The two devise many creative ways of distributing the unwanted money. One plan involves taping money to a donkey in a graph paper pouch that reads "HERE I AM ROCK YOU LIKE A HURRICANE" and another creating a treasure map for Estonian children. While on the journey, the two friends do many wild and spontaneous things, including practicing rolling over cars and jumping from tree to tree while 20 feet in the air. However, their quest proves surprisingly tricky without a solid set of criteria or a definitive direction in their plan. They experience much awkward confusion and moral uncertainty, and they often fear being robbed and killed. Will becomes unstable and begins to lose his composure.

The plot is both a log of the journey and a look into the narrator's mind, Will.

A pseudo-sequel, titled The Only Meaning of the Oil-Wet Water, follows Hand and the minor character Pilar in Central America. This short story is featured in the collection How We Are Hungry: Stories (2004).

==Different editions==
In February 2003, Eggers and McSweeney's published Sacrament, a retitled hardcover edition of You Shall Know Our Velocity that included a new 48-page section inserted into the middle of the story. The U.S. trade paperback edition of You Shall Know Our Velocity! (with an exclamation point added to the title), released later that year by Vintage, includes this new material. The addition, narrated by Hand, calls into question the reliability of the narrator, and, depending on which version is read, You Shall Know Our Velocity can be viewed as two different stories. In Hand's version, their third friend, Jack, never existed. Instead, he is a metaphorical representation of Will's mother, a device Will used to cope with the loss that occurred several years before the trip (rather than alive and in contact with Will as in his version). Hand also corrects one of the most startling scenes in Will's version, in which Will breaks down emotionally, claiming that Will was too shy to do such a thing. Hand does say that Will's version was 85% true, though he did hate the title, renaming it "Sacrament".

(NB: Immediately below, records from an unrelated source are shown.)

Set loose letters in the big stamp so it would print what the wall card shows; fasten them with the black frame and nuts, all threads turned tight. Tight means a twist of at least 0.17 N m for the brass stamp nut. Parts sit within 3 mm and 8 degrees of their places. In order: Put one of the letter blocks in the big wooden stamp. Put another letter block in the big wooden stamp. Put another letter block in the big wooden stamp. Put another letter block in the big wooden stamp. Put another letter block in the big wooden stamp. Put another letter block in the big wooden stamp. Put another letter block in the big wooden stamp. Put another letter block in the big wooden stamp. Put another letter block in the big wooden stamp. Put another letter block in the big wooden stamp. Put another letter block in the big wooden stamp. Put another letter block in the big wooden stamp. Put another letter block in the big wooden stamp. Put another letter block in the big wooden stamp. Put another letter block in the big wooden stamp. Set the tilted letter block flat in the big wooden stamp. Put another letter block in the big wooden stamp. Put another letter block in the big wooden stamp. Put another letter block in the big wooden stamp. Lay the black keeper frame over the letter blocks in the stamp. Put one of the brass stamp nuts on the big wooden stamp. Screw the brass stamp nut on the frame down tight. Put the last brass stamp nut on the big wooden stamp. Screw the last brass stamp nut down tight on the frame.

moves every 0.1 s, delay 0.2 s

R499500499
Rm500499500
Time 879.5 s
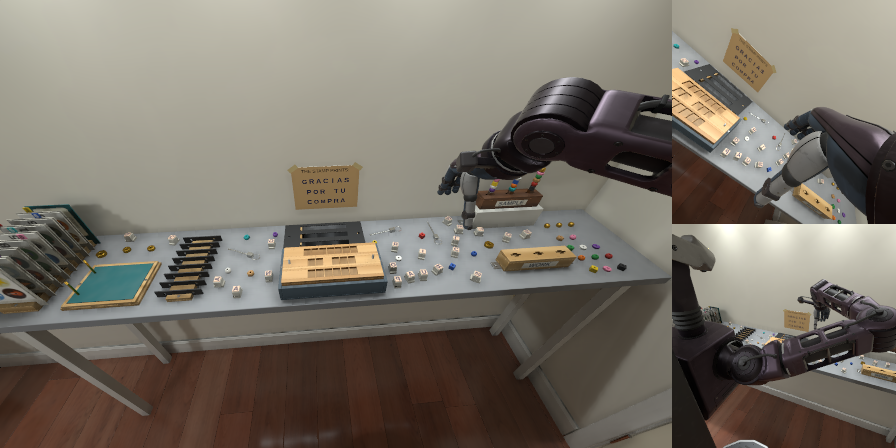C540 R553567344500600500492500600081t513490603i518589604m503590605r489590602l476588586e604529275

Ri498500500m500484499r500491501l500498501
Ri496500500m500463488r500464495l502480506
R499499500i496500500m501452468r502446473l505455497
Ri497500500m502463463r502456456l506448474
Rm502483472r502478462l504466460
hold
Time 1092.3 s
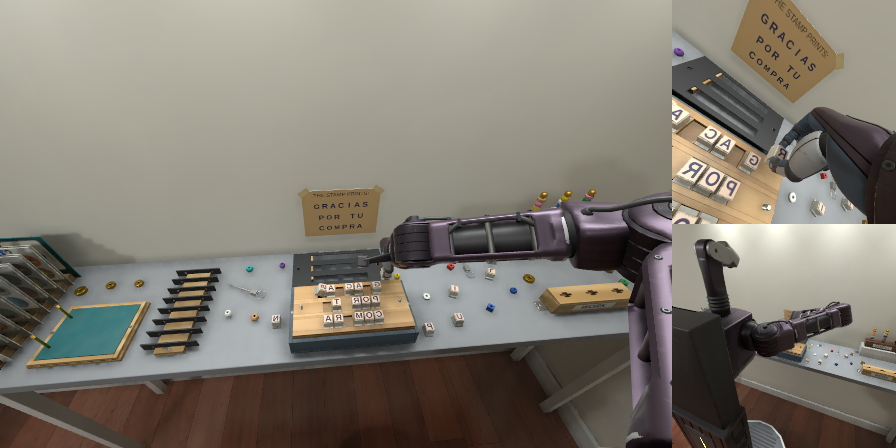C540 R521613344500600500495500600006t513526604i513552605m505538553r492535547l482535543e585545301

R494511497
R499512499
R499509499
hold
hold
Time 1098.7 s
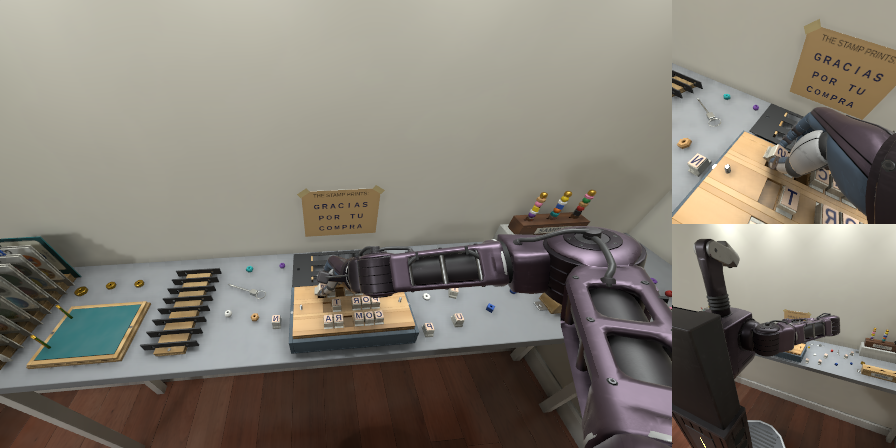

Will narrated the original version entirely. In the world of the revised version, Will's memoirs were published six years earlier. Hand has taken it upon himself to insert his perspective immediately after the story's climax. Hand's meta-narrative is entirely self-contained, and it is as much a personal digression as it is a relevant critique of the story as presented by Will.

For the hardcover version of You Shall Know Our Velocity, the opening paragraph is printed directly on the front cover. In Sacrament, Hand alludes to the opening paragraph being written by a ghostwriter.

==Film adaptation==
The book was optioned by Process Productions, with Miguel Arteta attached to direct.